Silent Night

I’m not sure the way Advent and Christmas are usually celebrated is much to my liking… It’s all about words like “falalalala” and  “glooo-ho-ho-ho-ho-ho-hooo-ho-ho-ho-ho-ho-hooo-ho-ho-ho-ho-ho-hoooria” (come on, you can do it…), and inevitably, the realities of our lives will clash with the ‘smiliness’ that seems to be part of the decorations of the season.

Because it’s in the calendar, we suddenly feel the need to pretend that we are joyful and happy social butterflies, enjoying ourselves in a crowd of people when some of us don’t find that enjoyable at any other time of the year. But now, after all, there’s mulled wine, and mince pies and gifts and songs to sing… So all must be well, including all the dynamics between us and others that aren’t actually in any sort of cheerful balance. A sheen of glitter is added to life, covering up all the murky bits like the first snow covers every ugly street corner. It’s not real. Nothing has changed. It’s the same lives and the same people underneath it all.

This is the season in which after every ‘jolly’ hour I spend with a group of people I go home with a sense of sadness.

It’s a traditional feeling by now. 

And I will still walk through the next few weeks as I have many times before, I will sing carols and eat turkey and smile and chat, and from time to time I will go somewhere quiet and close my eyes and feel how I really am. 

And then I’ll return to the room with the Christmas tree and the gifts and people who may well be feeling something not all that different from me, and we’ll go on celebrating together, a little bit trying to  m a k e  joy while joy is not what we’re feeling.

For me, some part of the sadness is to do with the knowledge that after being in a group of particularly smiley, familiar people for the celebrations, I’ll be going to a home where no one is waiting for me. But I don’t think that’s all it is. I think it might actually be more about how I live Christmas, how we all live the season:

Christmas is an extrovert’s paradise. And an extrovert is not who I am.

Advent also raises expectations on some subconscious level that ‘something special’ is about to happen, not just symbolically or spiritually. And then everything still stays the same.

And then there’s New Year’s Eve, which I have come to dislike quite intensely, really, partly because I hate the hopes such a random day raises, the artificial pressure and expectations that are projected onto this day. And again, it’s very much an extrovert occasion…

In the end, Christmas is about an ordinary and messy and difficult experience, lived by people who really did not know how to ‘fix their lives’ and who were not prepared for anything that was going on. And everything that felt like a problem to them has become a story we now treasure and tell and remember and celebrate…because somewhere in all this ordinary, unfixable mess, something extraordinary happened, something completely new was created which changed everything, and at the time, only a small bunch of people noticed that anything was different than it had been before.

I wish that, for once, we could come together at Christmas as we are, without all the jingle-bells pretence of cheer, our seasonal bravado.

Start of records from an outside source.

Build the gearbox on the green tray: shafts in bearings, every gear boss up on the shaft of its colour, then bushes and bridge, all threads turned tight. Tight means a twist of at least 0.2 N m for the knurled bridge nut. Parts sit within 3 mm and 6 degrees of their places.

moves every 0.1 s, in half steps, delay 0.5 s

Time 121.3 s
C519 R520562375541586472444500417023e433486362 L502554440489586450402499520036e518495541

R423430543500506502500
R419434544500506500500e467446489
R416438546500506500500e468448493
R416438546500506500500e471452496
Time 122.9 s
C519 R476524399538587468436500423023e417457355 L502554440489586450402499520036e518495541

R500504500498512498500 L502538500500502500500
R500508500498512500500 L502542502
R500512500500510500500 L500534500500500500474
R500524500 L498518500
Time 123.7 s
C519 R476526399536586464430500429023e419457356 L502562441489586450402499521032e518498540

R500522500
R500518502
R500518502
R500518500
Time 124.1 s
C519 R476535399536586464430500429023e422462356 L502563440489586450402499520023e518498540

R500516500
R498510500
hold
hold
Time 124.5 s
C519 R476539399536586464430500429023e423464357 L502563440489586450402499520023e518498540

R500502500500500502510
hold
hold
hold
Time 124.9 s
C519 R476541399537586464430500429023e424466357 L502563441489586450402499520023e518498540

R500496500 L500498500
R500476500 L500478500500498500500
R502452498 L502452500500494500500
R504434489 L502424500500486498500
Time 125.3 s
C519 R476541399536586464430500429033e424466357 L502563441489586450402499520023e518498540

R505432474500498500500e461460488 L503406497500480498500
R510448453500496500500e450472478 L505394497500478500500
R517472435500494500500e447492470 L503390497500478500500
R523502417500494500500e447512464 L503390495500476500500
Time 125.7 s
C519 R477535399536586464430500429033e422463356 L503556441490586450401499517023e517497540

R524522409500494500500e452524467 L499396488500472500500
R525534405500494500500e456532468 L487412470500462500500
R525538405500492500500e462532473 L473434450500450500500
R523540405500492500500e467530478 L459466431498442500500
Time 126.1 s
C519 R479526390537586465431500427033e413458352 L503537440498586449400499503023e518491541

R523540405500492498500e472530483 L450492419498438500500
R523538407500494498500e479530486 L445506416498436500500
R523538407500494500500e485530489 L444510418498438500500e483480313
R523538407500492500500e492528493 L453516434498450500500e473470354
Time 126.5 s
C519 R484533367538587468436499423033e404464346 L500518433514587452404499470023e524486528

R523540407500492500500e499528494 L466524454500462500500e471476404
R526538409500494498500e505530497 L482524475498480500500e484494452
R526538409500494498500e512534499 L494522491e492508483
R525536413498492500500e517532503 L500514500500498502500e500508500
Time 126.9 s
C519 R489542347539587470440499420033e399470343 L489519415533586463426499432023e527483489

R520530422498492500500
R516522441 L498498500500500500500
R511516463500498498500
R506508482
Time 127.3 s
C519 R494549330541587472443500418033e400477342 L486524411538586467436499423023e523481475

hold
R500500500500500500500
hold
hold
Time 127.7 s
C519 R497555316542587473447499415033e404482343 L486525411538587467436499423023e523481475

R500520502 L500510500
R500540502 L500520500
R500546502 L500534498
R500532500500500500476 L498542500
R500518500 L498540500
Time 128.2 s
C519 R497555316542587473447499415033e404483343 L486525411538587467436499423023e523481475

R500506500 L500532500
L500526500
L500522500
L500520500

I wish we could just be more silent, and share time together in which there is space for us to know and be open about the unfixable bits of mess in our lives, and to hear the angels say, “Don’t be afraid! I am here with good news for you.” There might be space then to notice the difference it makes. 

No reindeer jumpers and prescribed jolliness under which we can’t hear a thing any angel might be saying.

Nothing can change in us if we don’t hear that voice.

I think quite a few of the people I know may be having some of this in their hearts as well, while we are still all living the ‘social event’ that Christmas is.

I’d like to have less of everything instead of more. I’d like the remembrance of God being born in a messy way into a painful world to be the main event of the season.

Contemplative Christmas…

And I’d find New Year’s Eve prayers infinitely preferable to crowds and noise.